Placed to the north of Manali and at the western side of the Beas river is small and beautiful peak is Mt. Hanuman Tibba, The Dome of Hanuman is a pyramid shaped mountain rising to the height of 5932 meters. This captivating mountain has giant north face, flutter walls, rocky cliffs and icy faces.
Mt. Hanuman Tibba, also known as Solang Weissorn , was first scaled in 1912 (exactly a century ago) by Gen C .G Bruce’s chief Swiss guide – Henrich Fuhrer and a gurkha soldier Lal Bahadur. This party and their English employers also made the first exploratory ventures towards Indrasan (then nameless) and Deo Tibba. Mt. Hanuman Tibba was not climbed again until 1966 (Joint Indo -British expedition under R.G Petigrew.)
The traditional route of Mt. Hanuman Tibba is from Solang Nullah. The Beas Kund (3540 meters) is the best place for the Base Camp of Expedition. From here one can clearly see the next tough route of Tentu Pass (4996 meters). The next camp is usually sets up in the Tentu Pass.

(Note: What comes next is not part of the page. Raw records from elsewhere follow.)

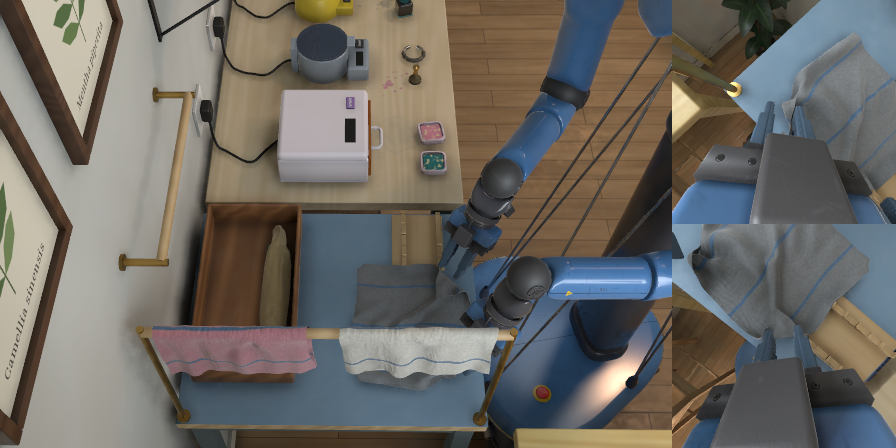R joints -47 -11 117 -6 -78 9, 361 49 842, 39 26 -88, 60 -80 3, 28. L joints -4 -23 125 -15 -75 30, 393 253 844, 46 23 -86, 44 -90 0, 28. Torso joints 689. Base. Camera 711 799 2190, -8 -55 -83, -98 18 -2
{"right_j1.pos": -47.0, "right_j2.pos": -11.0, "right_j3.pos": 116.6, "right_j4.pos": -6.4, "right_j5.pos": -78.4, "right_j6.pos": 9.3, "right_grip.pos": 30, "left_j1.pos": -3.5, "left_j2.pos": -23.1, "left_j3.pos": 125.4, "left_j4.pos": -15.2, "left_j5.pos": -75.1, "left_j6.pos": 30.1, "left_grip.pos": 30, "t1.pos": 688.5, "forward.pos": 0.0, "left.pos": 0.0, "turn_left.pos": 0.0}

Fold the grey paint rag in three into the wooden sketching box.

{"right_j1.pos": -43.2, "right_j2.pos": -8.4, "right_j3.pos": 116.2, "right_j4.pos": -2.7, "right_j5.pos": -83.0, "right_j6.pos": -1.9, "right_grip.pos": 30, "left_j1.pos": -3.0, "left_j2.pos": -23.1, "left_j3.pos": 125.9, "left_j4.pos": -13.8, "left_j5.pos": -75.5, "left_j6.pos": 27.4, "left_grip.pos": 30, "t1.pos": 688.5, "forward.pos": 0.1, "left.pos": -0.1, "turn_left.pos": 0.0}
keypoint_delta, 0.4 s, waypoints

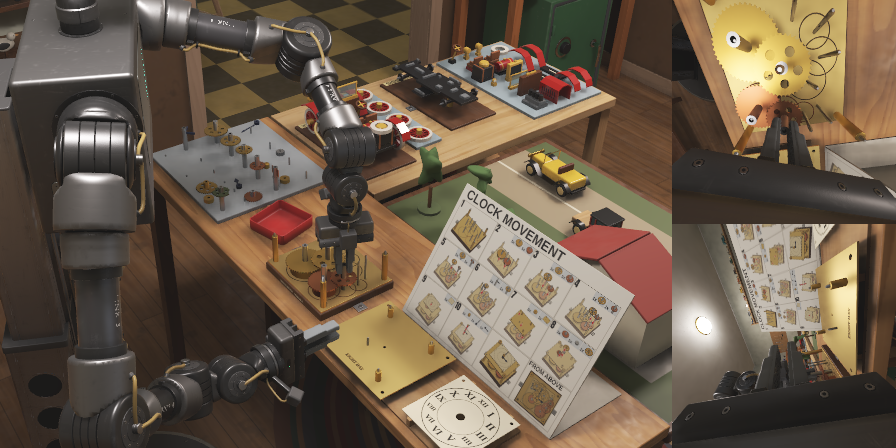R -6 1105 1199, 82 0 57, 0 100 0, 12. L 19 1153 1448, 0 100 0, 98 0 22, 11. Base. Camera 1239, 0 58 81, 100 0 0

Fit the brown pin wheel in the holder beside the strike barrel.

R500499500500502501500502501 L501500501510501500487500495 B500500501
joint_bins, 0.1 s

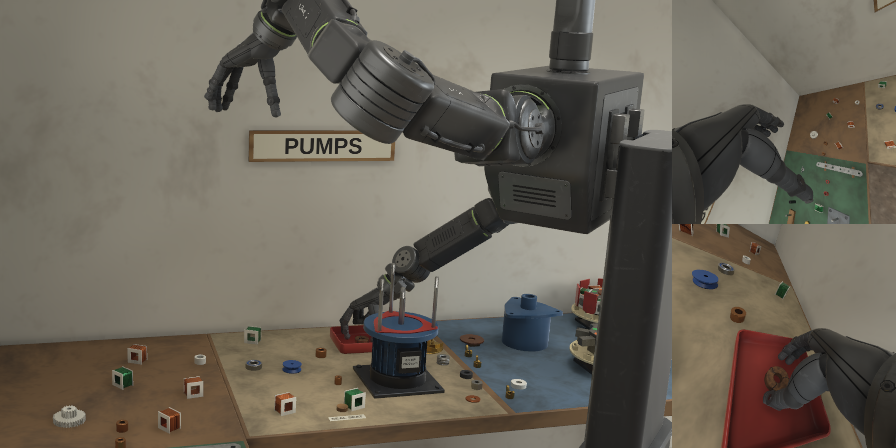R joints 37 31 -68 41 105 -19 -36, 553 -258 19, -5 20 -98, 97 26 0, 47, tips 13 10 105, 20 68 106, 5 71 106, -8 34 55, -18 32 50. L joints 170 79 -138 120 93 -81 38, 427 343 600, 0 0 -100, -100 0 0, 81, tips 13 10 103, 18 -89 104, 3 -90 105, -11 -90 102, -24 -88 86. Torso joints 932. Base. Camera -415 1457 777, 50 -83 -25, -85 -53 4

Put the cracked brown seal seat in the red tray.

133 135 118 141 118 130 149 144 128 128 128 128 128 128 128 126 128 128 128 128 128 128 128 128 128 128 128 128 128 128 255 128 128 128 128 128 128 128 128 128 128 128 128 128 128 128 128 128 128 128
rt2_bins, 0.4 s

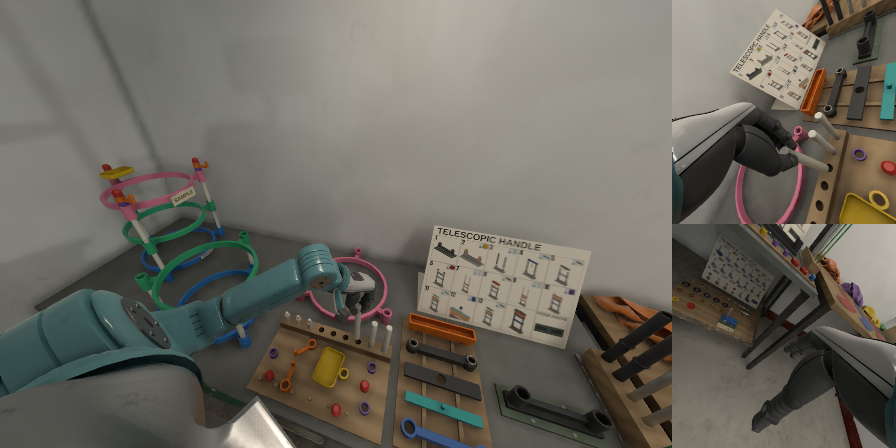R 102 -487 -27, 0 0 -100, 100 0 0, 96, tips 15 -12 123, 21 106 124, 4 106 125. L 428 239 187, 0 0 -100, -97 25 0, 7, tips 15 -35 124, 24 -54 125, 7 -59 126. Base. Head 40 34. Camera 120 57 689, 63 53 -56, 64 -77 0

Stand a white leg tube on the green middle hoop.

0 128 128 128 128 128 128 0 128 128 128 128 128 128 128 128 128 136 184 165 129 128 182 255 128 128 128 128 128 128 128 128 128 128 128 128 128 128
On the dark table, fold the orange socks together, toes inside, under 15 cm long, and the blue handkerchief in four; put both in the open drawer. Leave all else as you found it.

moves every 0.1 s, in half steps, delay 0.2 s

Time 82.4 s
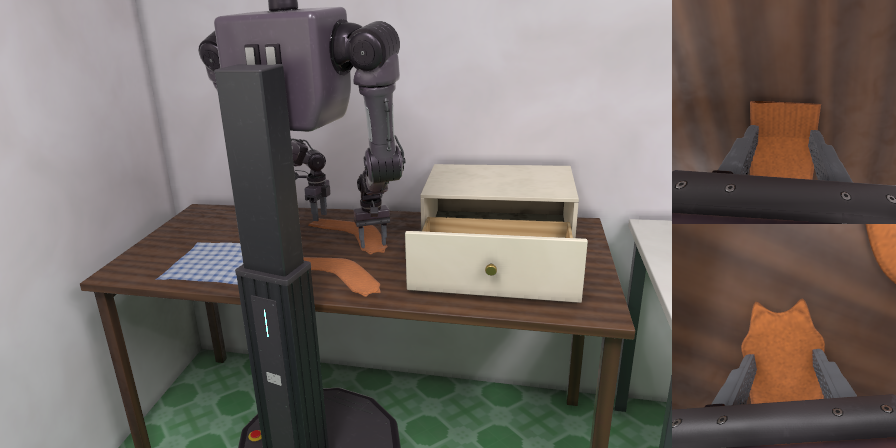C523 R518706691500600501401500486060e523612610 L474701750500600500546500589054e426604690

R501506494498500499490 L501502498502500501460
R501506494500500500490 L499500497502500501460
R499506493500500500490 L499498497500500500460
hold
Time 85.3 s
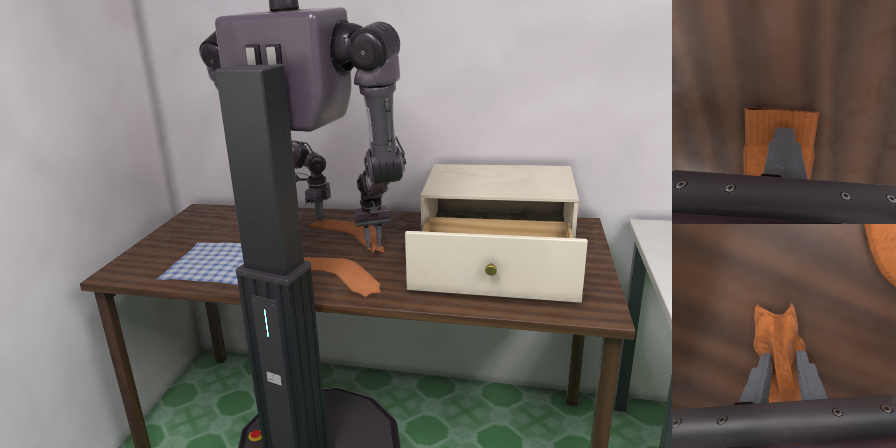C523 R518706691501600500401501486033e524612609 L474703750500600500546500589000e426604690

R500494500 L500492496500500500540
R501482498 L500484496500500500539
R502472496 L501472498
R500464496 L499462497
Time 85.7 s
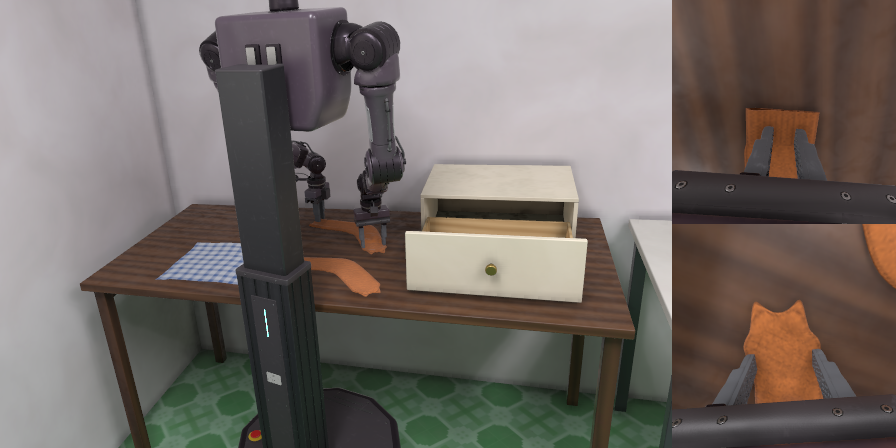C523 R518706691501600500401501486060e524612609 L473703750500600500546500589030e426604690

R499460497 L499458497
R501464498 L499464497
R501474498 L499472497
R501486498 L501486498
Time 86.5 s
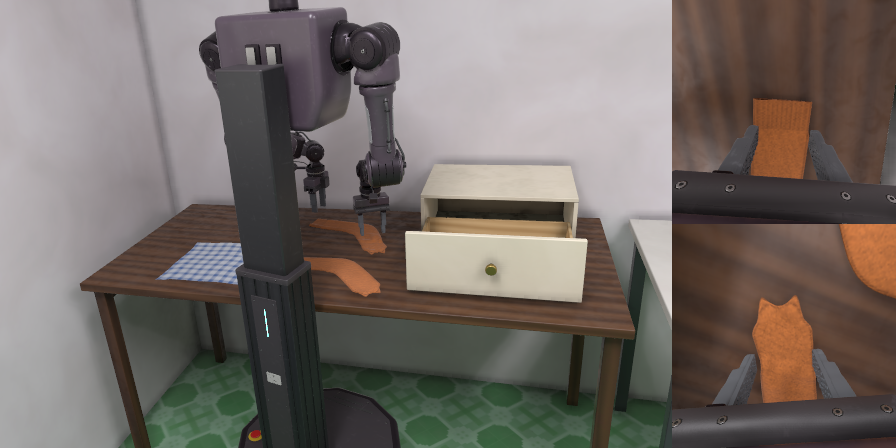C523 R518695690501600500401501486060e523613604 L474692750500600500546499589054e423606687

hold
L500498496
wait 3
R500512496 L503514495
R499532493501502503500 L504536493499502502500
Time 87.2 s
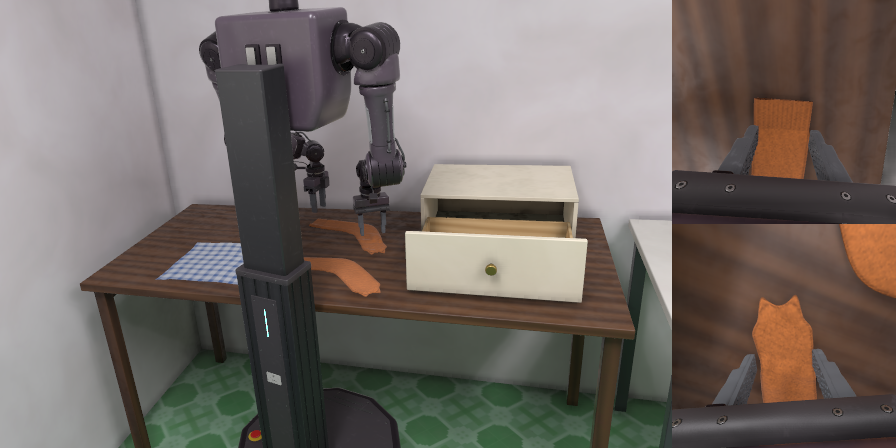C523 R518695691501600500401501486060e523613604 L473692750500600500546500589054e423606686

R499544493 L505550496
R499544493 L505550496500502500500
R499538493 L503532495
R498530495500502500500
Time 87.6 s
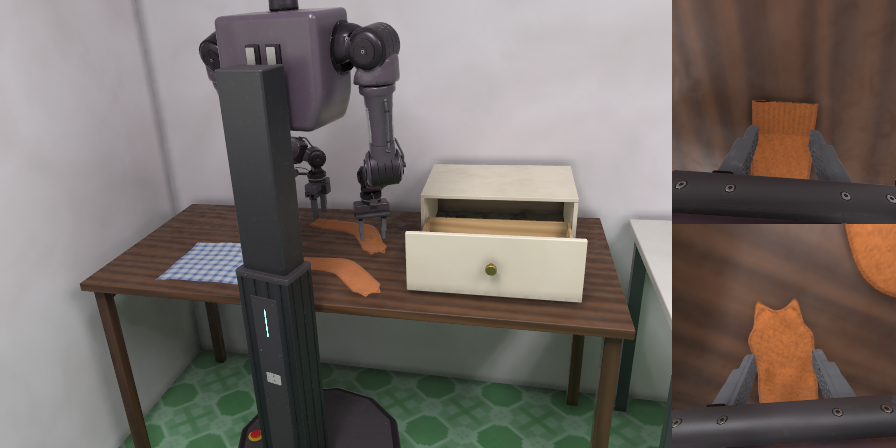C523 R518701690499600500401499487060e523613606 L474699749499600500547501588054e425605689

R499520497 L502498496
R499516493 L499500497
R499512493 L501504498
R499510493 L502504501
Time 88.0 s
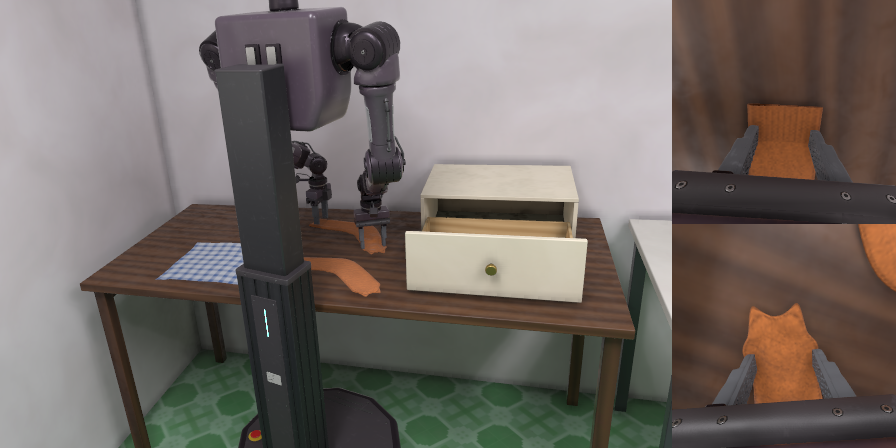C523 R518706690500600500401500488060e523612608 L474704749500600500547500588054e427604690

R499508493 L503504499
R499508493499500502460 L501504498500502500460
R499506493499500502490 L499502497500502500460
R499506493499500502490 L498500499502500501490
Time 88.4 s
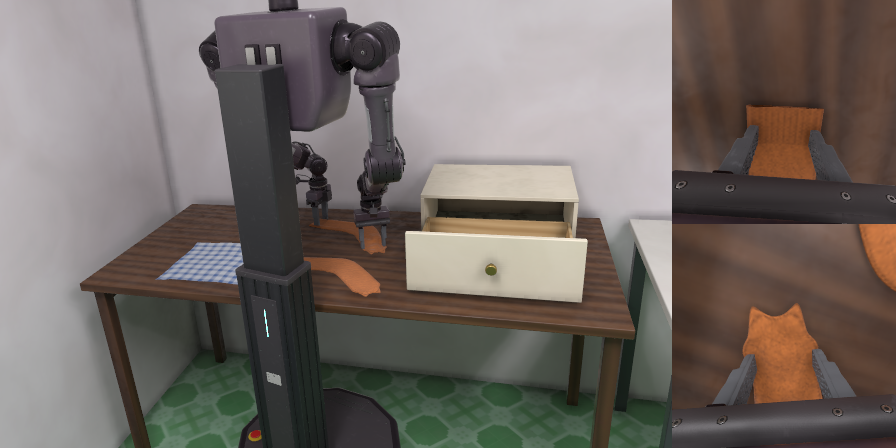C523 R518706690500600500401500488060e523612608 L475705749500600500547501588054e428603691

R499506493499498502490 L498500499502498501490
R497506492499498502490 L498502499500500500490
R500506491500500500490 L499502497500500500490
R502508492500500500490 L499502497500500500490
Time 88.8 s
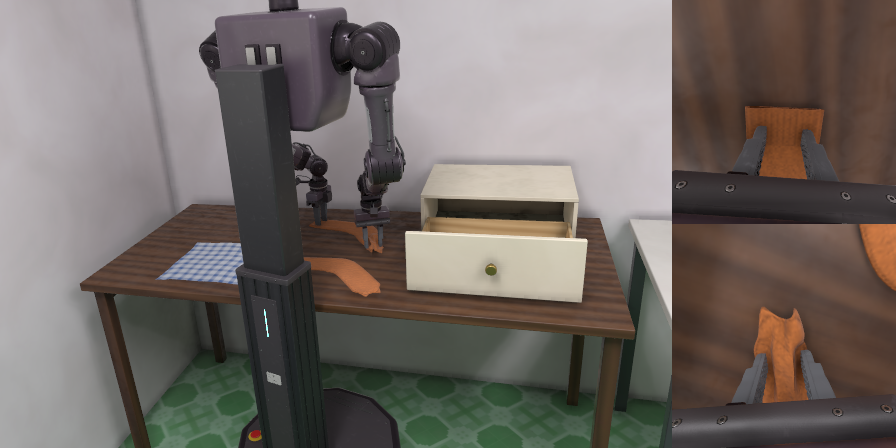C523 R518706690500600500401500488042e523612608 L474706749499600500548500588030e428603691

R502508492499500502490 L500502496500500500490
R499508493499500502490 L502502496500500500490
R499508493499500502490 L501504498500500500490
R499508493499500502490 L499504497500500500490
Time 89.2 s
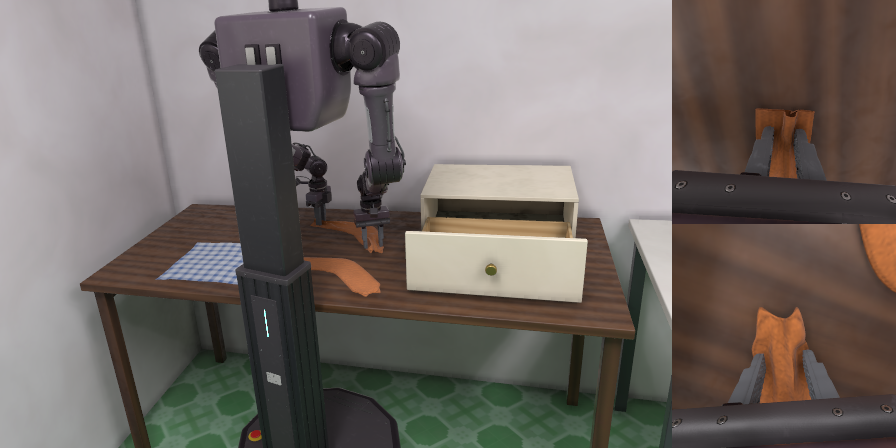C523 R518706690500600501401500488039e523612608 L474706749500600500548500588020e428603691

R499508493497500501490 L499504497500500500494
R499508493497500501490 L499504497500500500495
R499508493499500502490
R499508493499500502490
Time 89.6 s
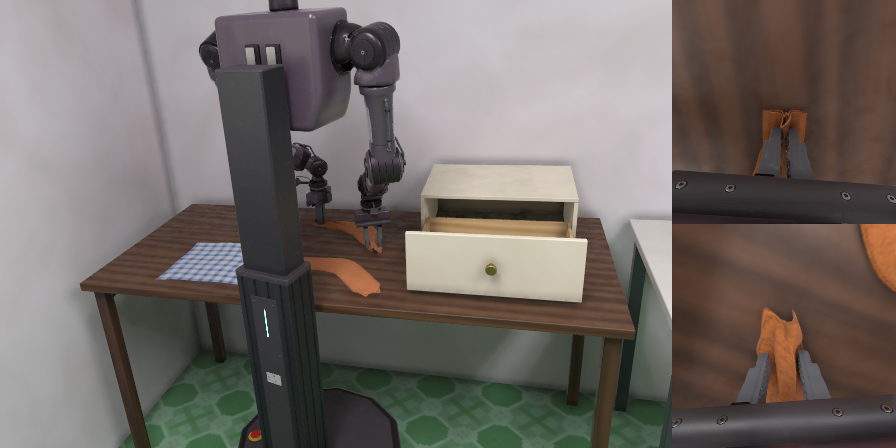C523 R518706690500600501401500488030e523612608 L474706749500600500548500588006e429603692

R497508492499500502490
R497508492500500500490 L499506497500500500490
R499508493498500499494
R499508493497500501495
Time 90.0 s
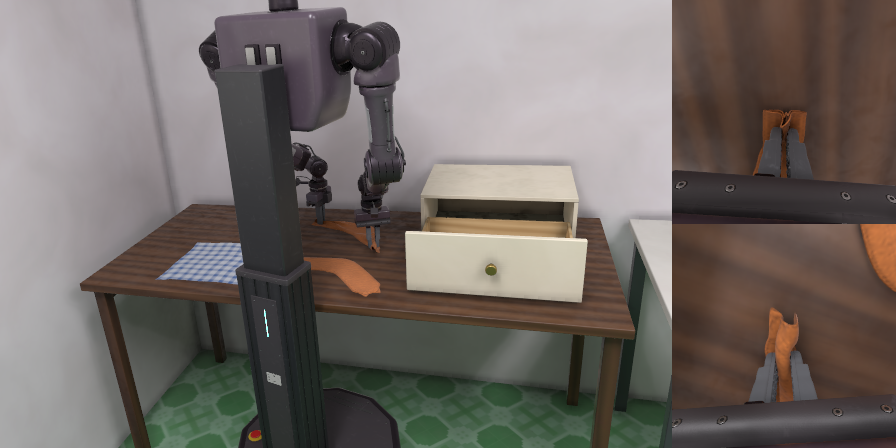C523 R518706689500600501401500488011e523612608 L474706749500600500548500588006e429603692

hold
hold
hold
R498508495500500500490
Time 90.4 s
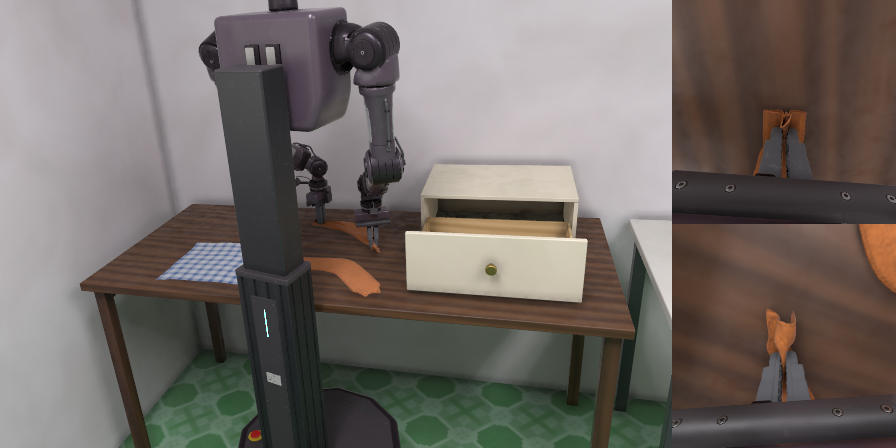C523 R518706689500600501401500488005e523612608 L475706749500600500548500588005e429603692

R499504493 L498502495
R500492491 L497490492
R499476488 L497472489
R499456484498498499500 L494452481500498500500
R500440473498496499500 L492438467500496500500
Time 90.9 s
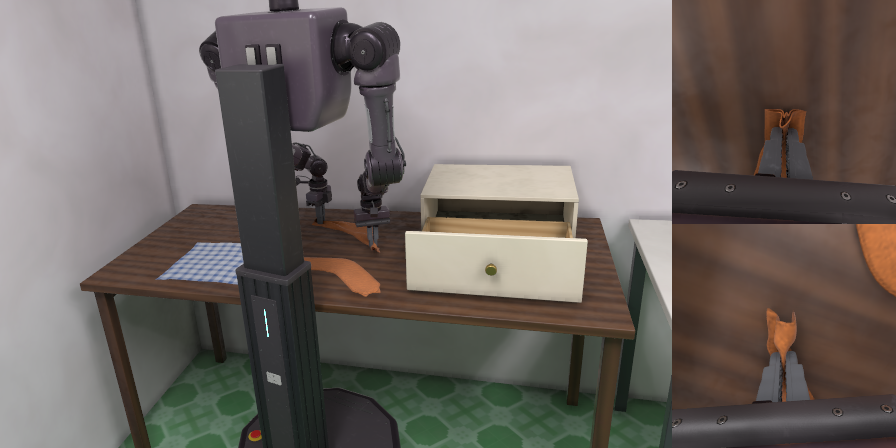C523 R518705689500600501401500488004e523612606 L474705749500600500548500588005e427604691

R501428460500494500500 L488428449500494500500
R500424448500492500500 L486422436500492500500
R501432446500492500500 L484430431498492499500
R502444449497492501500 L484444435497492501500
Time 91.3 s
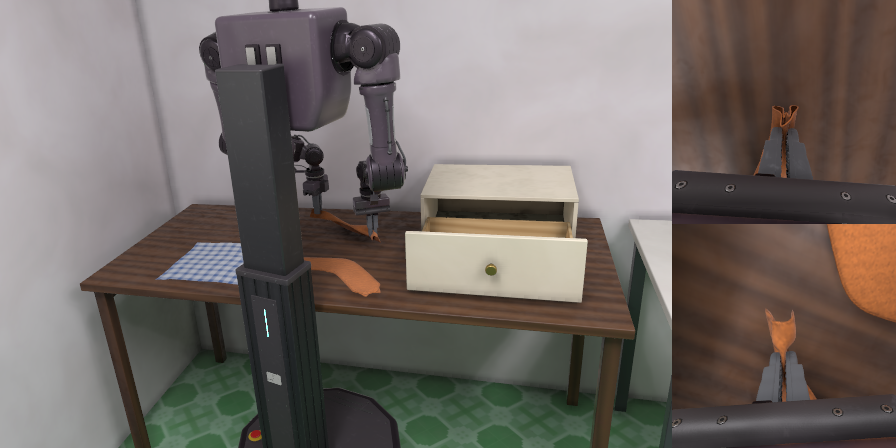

The Tentu Pass is the mixture of snow, ice and rock with the gradient up to 75° to 80°, which makes the climb difficult and exhaustive.
After Tentu Pass a traverse to the mountain leads us from North – West ridge to South – East Ridge. During this traverse climber has to face lots of crevasses in the glacier. At the end of traverse just before the South – East ridge we will set up our summit camp.
The last phase of climb is from Summit Camp to summit which includes the climb of South-West face which later meets the South- West ridge and finally summit.